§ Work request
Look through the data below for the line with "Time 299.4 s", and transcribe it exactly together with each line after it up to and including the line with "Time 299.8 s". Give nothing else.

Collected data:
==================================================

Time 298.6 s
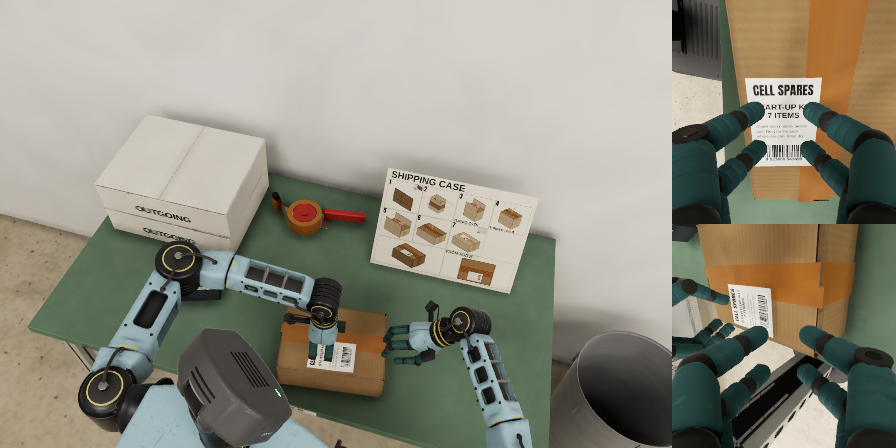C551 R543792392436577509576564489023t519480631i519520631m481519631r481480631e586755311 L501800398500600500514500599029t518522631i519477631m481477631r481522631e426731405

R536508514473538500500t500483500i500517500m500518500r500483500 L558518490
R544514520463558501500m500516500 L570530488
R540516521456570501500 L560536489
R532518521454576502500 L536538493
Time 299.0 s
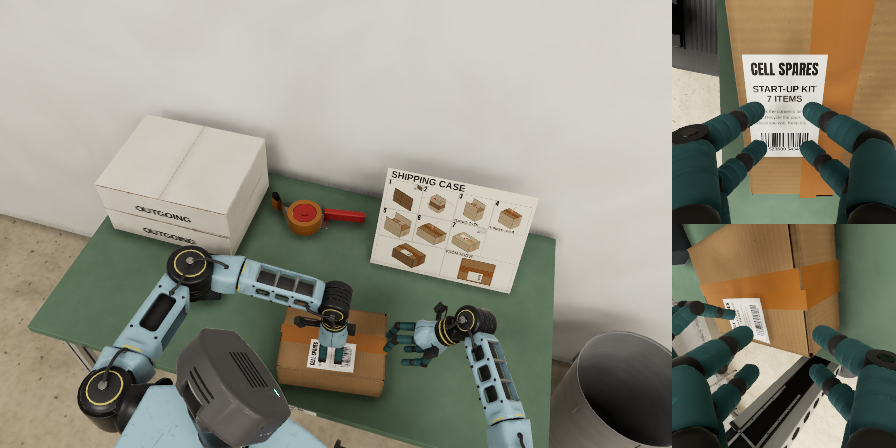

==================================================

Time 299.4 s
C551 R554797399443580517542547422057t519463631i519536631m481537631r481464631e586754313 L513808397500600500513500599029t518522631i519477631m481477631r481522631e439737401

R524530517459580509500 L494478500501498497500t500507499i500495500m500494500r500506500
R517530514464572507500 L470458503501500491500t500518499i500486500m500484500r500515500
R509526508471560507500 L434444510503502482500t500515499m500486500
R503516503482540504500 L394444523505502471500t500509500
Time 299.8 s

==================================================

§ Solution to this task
Time 299.4 s
C551 R554797399443580517542547422057t519463631i519536631m481537631r481464631e586754313 L513808397500600500513500599029t518522631i519477631m481477631r481522631e439737401

R524530517459580509500 L494478500501498497500t500507499i500495500m500494500r500506500
R517530514464572507500 L470458503501500491500t500518499i500486500m500484500r500515500
R509526508471560507500 L434444510503502482500t500515499m500486500
R503516503482540504500 L394444523505502471500t500509500
Time 299.8 s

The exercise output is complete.